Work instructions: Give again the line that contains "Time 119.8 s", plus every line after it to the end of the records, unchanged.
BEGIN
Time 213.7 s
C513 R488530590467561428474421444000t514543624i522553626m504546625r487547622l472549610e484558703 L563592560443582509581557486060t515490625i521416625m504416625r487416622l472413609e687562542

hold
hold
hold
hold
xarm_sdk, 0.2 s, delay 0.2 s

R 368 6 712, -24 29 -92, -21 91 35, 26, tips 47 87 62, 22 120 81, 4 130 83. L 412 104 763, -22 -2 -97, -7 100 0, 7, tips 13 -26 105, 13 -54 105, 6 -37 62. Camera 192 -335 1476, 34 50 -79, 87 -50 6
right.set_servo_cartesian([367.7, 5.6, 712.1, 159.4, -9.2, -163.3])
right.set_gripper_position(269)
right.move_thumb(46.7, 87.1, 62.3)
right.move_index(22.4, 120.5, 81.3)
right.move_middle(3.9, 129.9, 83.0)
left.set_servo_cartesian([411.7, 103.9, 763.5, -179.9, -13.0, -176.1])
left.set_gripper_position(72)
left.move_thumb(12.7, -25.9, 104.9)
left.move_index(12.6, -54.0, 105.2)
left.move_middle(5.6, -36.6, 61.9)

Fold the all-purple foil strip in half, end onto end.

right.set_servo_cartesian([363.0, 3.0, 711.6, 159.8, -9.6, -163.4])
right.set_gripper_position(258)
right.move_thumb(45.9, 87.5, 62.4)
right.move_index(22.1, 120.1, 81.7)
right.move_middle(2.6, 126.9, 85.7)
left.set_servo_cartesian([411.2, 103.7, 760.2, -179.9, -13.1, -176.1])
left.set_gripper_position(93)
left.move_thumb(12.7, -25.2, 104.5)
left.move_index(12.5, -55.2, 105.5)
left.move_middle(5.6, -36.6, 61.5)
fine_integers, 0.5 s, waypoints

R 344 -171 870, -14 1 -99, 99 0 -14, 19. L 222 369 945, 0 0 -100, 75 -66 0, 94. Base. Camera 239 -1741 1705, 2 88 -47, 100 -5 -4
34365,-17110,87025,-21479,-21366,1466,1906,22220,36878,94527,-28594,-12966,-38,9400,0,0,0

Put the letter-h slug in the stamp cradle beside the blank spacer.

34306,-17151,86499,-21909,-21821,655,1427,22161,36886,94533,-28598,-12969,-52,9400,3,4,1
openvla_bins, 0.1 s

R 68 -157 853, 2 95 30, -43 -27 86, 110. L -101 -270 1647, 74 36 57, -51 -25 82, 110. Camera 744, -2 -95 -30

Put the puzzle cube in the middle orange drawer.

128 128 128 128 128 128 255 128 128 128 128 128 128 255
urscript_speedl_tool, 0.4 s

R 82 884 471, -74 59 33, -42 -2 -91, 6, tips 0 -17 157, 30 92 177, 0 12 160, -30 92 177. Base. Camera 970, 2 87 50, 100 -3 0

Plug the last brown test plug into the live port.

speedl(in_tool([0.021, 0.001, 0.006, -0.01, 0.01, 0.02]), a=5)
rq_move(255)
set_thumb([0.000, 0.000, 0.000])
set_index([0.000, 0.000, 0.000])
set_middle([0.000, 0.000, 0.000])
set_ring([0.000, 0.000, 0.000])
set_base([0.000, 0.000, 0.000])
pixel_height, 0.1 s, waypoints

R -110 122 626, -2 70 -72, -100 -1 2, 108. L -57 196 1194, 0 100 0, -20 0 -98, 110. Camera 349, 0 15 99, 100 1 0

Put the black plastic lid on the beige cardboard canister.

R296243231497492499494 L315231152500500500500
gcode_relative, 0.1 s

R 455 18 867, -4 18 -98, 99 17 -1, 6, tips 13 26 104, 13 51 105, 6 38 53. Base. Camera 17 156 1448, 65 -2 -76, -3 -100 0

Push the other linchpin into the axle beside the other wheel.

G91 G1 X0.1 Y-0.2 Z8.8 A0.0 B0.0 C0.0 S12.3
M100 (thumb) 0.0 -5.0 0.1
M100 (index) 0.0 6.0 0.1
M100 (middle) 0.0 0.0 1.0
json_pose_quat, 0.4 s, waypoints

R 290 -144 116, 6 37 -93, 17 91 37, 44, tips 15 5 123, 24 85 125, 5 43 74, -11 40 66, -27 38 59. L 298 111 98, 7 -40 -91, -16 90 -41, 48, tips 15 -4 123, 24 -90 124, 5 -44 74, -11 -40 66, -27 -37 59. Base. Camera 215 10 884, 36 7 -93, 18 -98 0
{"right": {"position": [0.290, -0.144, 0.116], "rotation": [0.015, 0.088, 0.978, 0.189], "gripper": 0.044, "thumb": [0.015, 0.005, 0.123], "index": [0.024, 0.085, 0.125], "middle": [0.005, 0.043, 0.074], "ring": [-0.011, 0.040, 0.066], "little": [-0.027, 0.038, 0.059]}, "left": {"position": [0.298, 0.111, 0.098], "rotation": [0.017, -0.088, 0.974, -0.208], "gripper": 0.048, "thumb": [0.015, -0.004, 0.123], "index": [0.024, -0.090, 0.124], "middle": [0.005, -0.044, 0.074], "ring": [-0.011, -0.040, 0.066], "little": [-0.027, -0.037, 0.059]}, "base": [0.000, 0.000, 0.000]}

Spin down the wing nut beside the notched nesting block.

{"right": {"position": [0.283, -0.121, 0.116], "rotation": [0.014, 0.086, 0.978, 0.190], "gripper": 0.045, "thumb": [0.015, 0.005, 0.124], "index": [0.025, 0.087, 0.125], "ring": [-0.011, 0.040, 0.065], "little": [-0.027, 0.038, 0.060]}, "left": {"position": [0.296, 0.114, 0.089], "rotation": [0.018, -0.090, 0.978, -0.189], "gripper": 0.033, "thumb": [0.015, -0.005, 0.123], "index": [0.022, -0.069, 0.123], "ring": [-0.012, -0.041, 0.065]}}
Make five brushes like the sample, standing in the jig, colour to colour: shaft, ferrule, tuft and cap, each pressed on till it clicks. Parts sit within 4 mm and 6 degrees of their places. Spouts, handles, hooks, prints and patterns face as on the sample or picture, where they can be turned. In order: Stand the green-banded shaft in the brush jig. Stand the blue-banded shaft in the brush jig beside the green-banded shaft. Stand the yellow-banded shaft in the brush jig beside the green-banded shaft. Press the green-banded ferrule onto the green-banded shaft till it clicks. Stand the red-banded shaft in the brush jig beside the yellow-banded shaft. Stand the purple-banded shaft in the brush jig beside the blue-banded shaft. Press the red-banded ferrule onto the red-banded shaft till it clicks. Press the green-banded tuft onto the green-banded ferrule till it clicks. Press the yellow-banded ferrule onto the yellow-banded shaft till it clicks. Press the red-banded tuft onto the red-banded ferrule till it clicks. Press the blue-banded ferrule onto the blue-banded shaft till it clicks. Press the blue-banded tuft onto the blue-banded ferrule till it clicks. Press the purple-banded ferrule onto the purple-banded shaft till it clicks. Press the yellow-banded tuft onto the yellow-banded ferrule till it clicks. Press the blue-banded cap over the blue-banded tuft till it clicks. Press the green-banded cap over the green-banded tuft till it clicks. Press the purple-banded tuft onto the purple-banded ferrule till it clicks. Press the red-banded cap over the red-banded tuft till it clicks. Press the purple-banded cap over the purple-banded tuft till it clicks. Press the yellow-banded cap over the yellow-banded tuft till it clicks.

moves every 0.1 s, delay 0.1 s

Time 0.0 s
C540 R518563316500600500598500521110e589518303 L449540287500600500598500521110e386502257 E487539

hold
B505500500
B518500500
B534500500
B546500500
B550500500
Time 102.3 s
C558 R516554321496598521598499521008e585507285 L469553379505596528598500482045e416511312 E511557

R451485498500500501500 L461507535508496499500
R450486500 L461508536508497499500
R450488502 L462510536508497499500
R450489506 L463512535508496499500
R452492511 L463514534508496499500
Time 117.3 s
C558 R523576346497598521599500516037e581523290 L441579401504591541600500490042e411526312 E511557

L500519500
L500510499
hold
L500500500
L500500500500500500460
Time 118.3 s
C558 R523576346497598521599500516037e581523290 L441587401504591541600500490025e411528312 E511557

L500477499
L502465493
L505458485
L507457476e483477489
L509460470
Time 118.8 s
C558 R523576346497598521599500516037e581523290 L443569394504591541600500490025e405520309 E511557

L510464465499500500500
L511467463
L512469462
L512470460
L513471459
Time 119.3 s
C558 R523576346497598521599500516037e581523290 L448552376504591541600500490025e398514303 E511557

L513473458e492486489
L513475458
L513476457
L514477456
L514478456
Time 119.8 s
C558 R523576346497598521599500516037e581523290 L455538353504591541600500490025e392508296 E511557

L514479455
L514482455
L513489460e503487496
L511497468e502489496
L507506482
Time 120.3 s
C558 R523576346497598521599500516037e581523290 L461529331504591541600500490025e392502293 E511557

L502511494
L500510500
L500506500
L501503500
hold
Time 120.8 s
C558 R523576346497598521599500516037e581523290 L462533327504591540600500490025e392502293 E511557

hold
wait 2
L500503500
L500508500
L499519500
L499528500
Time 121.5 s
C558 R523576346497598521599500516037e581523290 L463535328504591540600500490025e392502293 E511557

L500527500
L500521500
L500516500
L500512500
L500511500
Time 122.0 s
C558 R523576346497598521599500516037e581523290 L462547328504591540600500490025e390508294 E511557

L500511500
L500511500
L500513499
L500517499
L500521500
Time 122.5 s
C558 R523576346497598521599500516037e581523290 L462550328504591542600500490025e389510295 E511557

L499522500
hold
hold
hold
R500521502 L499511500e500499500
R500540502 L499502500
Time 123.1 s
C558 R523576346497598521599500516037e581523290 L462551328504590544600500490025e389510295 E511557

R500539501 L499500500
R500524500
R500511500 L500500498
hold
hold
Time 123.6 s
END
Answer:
Time 119.8 s
C558 R523576346497598521599500516037e581523290 L455538353504591541600500490025e392508296 E511557

L514479455
L514482455
L513489460e503487496
L511497468e502489496
L507506482
Time 120.3 s
C558 R523576346497598521599500516037e581523290 L461529331504591541600500490025e392502293 E511557

L502511494
L500510500
L500506500
L501503500
hold
Time 120.8 s
C558 R523576346497598521599500516037e581523290 L462533327504591540600500490025e392502293 E511557

hold
wait 2
L500503500
L500508500
L499519500
L499528500
Time 121.5 s
C558 R523576346497598521599500516037e581523290 L463535328504591540600500490025e392502293 E511557

L500527500
L500521500
L500516500
L500512500
L500511500
Time 122.0 s
C558 R523576346497598521599500516037e581523290 L462547328504591540600500490025e390508294 E511557

L500511500
L500511500
L500513499
L500517499
L500521500
Time 122.5 s
C558 R523576346497598521599500516037e581523290 L462550328504591542600500490025e389510295 E511557

L499522500
hold
hold
hold
R500521502 L499511500e500499500
R500540502 L499502500
Time 123.1 s
C558 R523576346497598521599500516037e581523290 L462551328504590544600500490025e389510295 E511557

R500539501 L499500500
R500524500
R500511500 L500500498
hold
hold
Time 123.6 s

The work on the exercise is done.